Could the parties indicate whether they wish to make any further submissions in writing on this proposal.”
(a) There is a deficiency in the law that guides the Court in its ruling in such matters;
(b) There was a deficiency on the part of solicitors in advising him to continue the case when there was no reasonable chance of success;
(c) He was not in a position to submit evidence that would have shown what he contends is the fraudulent nature of the evidence presented by the applicant;
(d) The applicant has knowingly engaged in an abuse of process;
(e) He intends to make an application for a “mishearing” on the basis of tainted evidence which he claims has been submitted in this proceeding;
(f) He intends to institute criminal proceedings against all the parties involved in this matter;
(g) He lacks the financial resources to pay costs in the matter at this time.

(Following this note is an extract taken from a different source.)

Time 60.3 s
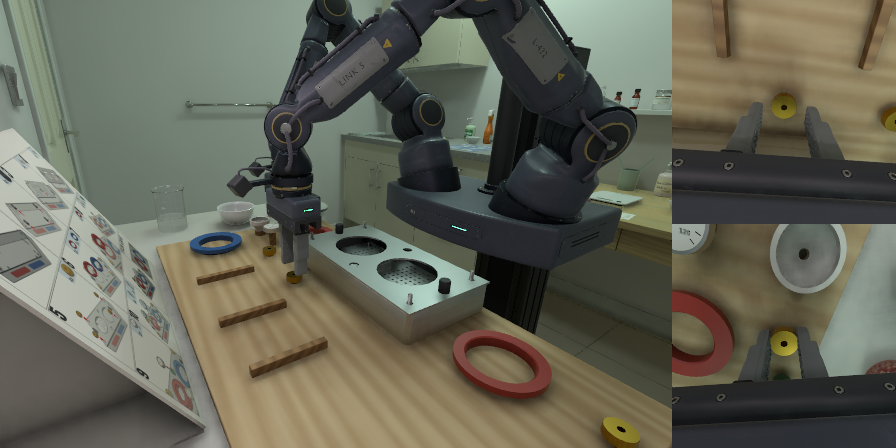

(a) I do not accept that there is a deficiency in the law that guides the Court in its ruling on applications to set aside statutory demands by allowing what the respondent contended was “a low threshold as to what is considered a genuine dispute”. Even if there was such a deficiency in the law it is not for me to change the law or bypass it, particularly having regard to the abundance of authority relating to what is a “genuine dispute” for the purpose of setting aside a statutory demand;
(b) I am not able to determine whether there was, or whether there was not, any deficiency on the part of the respondent’s solicitors in relation to the advice given to the respondent in this proceeding. Even if there was such a deficiency, it has no bearing on who should pay the costs of the review, it does not follow that the applicant should suffer in respect of the costs it has incurred in the proceeding which the respondent wishes to discontinue;
(c) The fact that the respondent may not have been in a position to submit evidence favourable to his case is not relevant on the question of costs in this review where it was commenced by the respondent;
(d) I cannot decide whether, as the respondent alleges, the applicant has knowingly engaged in an abuse of process where the respondent wishes to discontinue the reivew. In any event, it is not an abuse of process for the applicant, served with a statutory demand, to take advantage of a process available to it under the Corporations Act 2001 (Cth) to set aside the statutory demand;
(e) I find it difficult to see how the respondent can make an application for a “mishearing” as he submitted (which I take to be an application for a rehearing of the proceeding before the Registrar) but even if he could that does not affect my decision that the respondent should pay the applicant’s costs of the discontinued application for review of the Registrar’s decision;
(f) Any other proceedings instituted by the respondent against the applicant will need to be dealt with on the merits of these proceedings and any such proceeding has no relevance to the determination of costs in this review proceeding;
(g) I do not consider it is relevant to the determination of the costs of this discontinued proceeding that the respondent may not be able to pay the applicant’s costs.